Точно так же не является новейшим изобретением система надзора. Как замечает Фуко, неоднократно ссылаясь на мысль Маркса из I тома «Капитала», надзор постепенно становится органической частью процесса производства. Обобщение принципа всеподнадзорности, по мнению Фуко, убедительно доказывает, что власть в ее современном выражении не является свойством или привилегией отдельных лиц; это безликий дисциплинарный принцип. Исследование механизмов власти, действующих посредством дисциплинирования и надзора, помогает понять одно из важнейших событий в истории европейских пенитенциарных систем, а именно повсеместное превращение тюрьмы в главный способ наказания. Ни один из «великих реформаторов» Европы — теоретиков (Беккария), юристов (Серван), законодателей (Лепелле- тье) — не считал тюрьму всеобщей формой наказания. Напротив, их теории, отрицая публичные казни во имя гуманности, предполагали совершенно иные модели наказания: как возмездие для тех, кто лишил свободы других людей, или как пристанище на время выплаты долгов или принудительных работ. Все отрицательные стороны тюрьмы были совершенно ясны: это способ наказания, не учитывающий личности преступника и специфики преступления; это рассадник праздности и безнравственности. Это, наконец, весьма неэкономичное предприятие. Тюрьма не способна избавить от рецидивизма, исключить преступления: она лишь сортирует и классифицирует их, пресекая одни, подавляя другие, поощряя и используя третьи и подключая их к более общим социальным механизмам (например, при вербовке провокаторов среди бывших преступников). И, однако, вопреки всем этим мнениям специалистов, за какие-нибудь несколько десятилетий, уже в начале XIX в., тюрьма становится главным пенитенциарным институтом буржуазного общества и обосновывается задним числом как якобы наилучшая возможность исправления преступника.

Возникновение научного знания о человеке в столь различных областях, как медицина, криминалистика, педагогика, психология, психопатология и др., требует двух, казалось бы, взаимоисключающих условий: одновременно и нормирования и индивидуализации.

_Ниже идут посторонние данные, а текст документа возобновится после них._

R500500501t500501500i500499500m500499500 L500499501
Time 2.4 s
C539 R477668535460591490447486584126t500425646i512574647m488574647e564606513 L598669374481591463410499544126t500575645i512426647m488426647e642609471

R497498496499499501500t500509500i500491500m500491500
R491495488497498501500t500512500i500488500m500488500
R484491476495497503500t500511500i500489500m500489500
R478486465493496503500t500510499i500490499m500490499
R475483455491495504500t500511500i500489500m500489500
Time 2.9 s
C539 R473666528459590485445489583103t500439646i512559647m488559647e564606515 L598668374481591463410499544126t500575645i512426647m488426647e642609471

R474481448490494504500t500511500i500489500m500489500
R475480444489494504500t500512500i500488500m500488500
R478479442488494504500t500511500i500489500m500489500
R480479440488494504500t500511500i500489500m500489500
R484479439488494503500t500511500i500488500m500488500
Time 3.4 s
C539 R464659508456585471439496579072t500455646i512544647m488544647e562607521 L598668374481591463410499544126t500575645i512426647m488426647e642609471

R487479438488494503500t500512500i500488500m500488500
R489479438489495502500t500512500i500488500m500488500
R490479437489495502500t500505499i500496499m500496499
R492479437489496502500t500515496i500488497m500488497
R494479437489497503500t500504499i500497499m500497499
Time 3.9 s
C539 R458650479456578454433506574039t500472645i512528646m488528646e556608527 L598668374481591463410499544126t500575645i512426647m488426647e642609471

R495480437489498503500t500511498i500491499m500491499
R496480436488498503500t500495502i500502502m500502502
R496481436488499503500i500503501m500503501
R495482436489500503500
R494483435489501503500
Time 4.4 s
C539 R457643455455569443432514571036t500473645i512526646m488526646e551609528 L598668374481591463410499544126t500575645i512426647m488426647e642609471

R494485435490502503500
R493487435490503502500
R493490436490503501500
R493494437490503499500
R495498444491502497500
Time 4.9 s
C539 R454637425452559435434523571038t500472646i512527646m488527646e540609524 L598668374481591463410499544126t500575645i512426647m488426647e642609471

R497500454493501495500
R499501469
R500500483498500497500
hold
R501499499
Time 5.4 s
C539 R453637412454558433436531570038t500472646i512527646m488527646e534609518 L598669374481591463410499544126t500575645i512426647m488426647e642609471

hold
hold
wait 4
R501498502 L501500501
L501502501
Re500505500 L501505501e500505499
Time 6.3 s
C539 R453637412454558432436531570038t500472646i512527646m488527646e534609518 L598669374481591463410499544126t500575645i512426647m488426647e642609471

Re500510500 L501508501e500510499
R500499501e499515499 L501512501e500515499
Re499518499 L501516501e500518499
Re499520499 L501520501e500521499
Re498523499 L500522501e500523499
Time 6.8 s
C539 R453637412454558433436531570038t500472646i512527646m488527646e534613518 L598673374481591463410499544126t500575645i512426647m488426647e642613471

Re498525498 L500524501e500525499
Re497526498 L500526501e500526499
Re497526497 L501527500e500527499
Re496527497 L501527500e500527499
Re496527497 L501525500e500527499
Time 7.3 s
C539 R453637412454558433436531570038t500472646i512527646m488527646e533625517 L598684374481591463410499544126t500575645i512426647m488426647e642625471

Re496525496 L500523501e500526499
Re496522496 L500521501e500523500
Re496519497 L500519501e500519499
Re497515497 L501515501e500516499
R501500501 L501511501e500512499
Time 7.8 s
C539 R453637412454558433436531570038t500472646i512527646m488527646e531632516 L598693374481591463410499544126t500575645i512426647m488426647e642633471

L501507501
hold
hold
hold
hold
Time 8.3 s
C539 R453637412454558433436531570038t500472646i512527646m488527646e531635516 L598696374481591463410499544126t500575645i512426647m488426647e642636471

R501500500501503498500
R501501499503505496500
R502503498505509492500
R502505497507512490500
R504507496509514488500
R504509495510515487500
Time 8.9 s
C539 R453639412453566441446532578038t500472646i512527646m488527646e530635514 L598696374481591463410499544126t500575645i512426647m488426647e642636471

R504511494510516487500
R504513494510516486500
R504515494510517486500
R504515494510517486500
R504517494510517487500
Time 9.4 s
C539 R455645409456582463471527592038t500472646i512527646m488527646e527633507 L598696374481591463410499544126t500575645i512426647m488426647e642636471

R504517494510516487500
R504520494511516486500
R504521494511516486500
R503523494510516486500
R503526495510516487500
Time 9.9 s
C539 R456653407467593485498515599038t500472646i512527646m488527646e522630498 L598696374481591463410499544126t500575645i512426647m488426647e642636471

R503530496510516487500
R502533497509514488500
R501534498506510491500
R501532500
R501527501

С одной стороны, процедура власти в дисциплинарном обществе предполагает вычленение нормы и приведение к норме: не антитеза дозволенного — запрещенного и освящающий ее закон, но упорядочивающая и усредняющая власть нормы становится основой новых социальных тактик и стратегий власти. С другой стороны, однако, определяющим условием социального порядка и его познания становится понижение порога индивидуализации, инверсия оси политических отношений: в феодальном обществе индивидуализация — это привилегия власть имущих, все прочие безлики и безъязыки; напротив, в современном обществе механизмы власти становятся все более анонимными и функциональными, а ее объекты в целях лучшего контроля и подчинения все более индивидуализируются. Так, ребенок индивидуальнее взрослого, больной — врача, сумасшедший — нормального, заключенный - надзирателя. Именно эти первые прежде всего и становятся объектом познания и подчинения: они описываются, анализируются, классифицируются, сравниваются и нормируются механизмами власти в школах и больницах, приютах и тюрьмах, хотя, конечно, не избегают этого и вторые, только за ними следят уже более высокие надзирающие инстанции социальной пирамиды.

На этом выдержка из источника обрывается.